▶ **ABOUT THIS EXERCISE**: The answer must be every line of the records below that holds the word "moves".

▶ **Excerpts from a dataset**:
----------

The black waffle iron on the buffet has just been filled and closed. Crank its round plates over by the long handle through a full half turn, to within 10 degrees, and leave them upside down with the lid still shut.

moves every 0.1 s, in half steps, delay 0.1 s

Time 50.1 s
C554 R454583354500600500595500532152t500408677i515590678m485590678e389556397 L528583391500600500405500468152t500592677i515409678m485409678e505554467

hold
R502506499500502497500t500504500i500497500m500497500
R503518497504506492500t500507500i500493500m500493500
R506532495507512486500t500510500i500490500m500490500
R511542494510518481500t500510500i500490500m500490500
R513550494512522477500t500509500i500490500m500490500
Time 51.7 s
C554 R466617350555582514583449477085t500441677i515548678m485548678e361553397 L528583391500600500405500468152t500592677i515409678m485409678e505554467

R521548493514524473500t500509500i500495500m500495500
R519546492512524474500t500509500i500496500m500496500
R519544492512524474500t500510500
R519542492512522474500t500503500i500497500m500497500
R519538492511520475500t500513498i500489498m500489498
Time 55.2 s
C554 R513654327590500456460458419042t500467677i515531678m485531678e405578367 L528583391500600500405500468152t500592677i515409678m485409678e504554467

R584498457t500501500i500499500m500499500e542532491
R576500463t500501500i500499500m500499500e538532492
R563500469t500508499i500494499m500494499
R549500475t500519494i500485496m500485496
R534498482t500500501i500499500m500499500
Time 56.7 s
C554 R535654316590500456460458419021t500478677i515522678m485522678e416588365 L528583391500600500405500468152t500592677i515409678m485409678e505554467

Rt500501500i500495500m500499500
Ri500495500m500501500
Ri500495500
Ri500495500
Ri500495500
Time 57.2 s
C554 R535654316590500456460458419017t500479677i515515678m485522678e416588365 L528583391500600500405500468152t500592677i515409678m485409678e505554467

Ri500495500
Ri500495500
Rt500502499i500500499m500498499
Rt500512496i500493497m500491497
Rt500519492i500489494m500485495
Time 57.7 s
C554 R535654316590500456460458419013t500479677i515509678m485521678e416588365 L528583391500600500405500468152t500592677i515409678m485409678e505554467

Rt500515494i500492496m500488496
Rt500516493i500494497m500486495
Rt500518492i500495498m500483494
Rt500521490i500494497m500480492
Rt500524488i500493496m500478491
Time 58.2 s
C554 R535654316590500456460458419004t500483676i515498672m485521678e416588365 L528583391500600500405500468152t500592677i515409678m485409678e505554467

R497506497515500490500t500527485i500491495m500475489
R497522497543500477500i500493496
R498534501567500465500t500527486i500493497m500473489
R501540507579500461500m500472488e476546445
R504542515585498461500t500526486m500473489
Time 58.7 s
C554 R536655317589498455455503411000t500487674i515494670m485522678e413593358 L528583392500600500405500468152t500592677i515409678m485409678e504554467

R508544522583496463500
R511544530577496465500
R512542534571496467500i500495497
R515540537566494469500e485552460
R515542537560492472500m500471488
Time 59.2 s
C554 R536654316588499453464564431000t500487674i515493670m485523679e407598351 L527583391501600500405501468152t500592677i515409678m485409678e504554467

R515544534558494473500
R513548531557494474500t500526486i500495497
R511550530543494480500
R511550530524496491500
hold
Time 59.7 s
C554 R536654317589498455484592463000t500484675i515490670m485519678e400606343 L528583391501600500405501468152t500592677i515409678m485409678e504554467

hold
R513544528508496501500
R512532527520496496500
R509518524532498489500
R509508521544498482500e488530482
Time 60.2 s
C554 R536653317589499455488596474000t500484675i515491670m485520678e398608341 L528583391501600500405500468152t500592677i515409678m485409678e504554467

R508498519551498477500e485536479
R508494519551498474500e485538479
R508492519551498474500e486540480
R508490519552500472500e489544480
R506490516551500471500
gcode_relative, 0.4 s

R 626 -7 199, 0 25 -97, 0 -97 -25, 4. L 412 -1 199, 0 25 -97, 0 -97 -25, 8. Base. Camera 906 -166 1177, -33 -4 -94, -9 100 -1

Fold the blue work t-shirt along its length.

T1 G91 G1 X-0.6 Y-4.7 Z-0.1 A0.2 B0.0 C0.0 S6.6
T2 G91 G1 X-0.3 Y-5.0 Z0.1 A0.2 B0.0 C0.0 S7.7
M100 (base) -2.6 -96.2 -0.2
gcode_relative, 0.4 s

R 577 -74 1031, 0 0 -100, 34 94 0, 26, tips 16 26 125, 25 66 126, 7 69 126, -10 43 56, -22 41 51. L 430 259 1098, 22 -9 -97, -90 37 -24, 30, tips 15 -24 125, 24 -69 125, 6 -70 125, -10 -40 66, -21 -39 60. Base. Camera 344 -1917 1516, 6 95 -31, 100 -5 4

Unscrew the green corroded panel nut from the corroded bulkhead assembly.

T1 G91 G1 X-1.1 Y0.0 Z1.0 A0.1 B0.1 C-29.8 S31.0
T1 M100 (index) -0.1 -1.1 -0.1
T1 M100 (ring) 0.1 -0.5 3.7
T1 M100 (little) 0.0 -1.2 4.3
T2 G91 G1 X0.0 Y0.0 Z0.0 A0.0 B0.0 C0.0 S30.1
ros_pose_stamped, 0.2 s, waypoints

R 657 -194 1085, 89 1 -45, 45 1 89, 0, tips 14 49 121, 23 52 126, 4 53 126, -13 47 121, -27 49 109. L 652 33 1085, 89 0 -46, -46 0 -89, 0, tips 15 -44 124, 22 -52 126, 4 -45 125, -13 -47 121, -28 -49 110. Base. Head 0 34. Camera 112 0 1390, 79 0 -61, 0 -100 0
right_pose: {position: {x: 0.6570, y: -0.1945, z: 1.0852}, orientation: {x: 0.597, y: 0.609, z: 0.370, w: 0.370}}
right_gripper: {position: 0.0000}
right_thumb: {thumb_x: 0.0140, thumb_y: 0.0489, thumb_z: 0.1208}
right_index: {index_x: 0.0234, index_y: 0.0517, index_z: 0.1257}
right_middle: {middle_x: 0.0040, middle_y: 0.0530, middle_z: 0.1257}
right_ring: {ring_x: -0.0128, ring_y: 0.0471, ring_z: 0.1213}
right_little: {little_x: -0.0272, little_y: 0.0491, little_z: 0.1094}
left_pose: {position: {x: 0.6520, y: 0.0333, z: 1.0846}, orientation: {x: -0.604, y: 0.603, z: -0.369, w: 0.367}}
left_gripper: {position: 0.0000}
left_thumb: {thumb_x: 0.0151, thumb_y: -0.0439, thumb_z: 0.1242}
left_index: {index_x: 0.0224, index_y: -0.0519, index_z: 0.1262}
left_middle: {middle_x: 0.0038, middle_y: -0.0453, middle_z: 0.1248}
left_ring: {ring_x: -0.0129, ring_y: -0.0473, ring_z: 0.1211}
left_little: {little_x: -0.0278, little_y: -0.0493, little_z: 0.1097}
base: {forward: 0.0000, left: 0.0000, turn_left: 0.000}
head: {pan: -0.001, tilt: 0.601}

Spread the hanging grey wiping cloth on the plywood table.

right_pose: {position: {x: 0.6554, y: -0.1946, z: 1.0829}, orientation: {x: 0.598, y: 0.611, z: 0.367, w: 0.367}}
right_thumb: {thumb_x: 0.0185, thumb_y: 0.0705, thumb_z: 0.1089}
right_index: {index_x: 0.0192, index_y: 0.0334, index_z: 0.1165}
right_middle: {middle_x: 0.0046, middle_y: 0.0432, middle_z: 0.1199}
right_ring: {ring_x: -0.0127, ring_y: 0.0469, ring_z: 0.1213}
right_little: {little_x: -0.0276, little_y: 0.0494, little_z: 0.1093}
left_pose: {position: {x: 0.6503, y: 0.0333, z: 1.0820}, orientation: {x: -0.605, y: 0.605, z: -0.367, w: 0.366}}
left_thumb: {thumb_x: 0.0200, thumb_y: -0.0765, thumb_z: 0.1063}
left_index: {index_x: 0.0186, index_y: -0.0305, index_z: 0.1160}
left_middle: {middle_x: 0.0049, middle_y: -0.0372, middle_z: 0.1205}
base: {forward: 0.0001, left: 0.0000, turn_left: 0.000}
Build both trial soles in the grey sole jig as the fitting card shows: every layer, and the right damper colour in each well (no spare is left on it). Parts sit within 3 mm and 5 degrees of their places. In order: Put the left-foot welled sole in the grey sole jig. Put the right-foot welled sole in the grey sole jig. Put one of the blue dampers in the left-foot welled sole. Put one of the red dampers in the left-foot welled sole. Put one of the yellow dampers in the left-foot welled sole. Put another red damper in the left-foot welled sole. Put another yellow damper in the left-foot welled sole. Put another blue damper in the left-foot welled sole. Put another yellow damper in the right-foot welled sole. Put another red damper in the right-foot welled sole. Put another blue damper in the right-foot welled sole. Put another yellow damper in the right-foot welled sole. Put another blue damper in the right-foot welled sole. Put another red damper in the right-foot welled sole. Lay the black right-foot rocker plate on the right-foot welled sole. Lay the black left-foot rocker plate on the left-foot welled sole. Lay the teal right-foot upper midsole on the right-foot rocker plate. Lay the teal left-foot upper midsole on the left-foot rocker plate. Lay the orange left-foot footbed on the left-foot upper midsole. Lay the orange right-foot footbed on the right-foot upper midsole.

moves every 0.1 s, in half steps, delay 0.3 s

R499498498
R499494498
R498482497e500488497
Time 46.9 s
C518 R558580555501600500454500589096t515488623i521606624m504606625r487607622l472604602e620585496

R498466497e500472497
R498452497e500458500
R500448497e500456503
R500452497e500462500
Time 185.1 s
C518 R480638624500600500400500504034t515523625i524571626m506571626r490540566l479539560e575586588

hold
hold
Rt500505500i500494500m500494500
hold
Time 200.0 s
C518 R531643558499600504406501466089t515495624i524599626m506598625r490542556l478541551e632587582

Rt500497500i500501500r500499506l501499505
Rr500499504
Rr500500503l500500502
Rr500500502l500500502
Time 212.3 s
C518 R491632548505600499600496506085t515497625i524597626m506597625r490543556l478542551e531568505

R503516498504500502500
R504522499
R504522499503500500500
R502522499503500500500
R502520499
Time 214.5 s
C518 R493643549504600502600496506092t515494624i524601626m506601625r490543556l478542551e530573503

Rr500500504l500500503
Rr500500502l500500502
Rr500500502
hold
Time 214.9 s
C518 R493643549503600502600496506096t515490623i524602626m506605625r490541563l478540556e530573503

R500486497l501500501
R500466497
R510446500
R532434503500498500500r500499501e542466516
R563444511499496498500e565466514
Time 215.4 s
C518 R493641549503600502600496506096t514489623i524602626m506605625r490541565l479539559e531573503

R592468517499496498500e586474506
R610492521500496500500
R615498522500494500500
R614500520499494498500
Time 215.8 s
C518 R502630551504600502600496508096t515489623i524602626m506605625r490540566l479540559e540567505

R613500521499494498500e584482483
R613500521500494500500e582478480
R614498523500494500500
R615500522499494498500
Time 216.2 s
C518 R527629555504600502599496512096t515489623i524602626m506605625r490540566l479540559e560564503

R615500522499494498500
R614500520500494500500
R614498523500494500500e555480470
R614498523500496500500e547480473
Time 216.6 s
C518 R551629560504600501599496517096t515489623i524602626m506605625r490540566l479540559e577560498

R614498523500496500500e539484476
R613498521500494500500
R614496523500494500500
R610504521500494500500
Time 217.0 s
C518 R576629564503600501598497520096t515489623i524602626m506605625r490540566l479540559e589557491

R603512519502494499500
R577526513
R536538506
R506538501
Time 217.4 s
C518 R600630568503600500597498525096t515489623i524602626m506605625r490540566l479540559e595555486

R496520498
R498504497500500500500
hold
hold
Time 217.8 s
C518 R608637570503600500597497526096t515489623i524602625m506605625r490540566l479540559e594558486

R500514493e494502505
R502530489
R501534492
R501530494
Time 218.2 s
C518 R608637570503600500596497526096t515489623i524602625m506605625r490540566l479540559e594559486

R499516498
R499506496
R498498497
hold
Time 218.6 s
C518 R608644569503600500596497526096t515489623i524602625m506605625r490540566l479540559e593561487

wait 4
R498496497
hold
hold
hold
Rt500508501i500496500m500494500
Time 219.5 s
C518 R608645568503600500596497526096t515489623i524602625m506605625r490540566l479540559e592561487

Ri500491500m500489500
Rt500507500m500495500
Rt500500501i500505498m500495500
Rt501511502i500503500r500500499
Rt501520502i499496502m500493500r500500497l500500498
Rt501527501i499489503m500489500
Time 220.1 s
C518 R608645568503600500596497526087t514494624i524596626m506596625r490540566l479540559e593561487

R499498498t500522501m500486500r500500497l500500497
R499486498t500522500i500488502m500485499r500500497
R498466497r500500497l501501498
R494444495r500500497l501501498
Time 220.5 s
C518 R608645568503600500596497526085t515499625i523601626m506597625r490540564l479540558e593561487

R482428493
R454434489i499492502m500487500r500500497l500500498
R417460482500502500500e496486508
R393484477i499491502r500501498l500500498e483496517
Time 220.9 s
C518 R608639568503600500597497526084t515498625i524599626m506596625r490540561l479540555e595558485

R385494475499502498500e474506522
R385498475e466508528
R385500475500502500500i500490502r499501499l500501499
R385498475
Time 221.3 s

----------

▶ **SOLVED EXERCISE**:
moves every 0.1 s, in half steps, delay 0.1 s
moves every 0.1 s, in half steps, delay 0.3 s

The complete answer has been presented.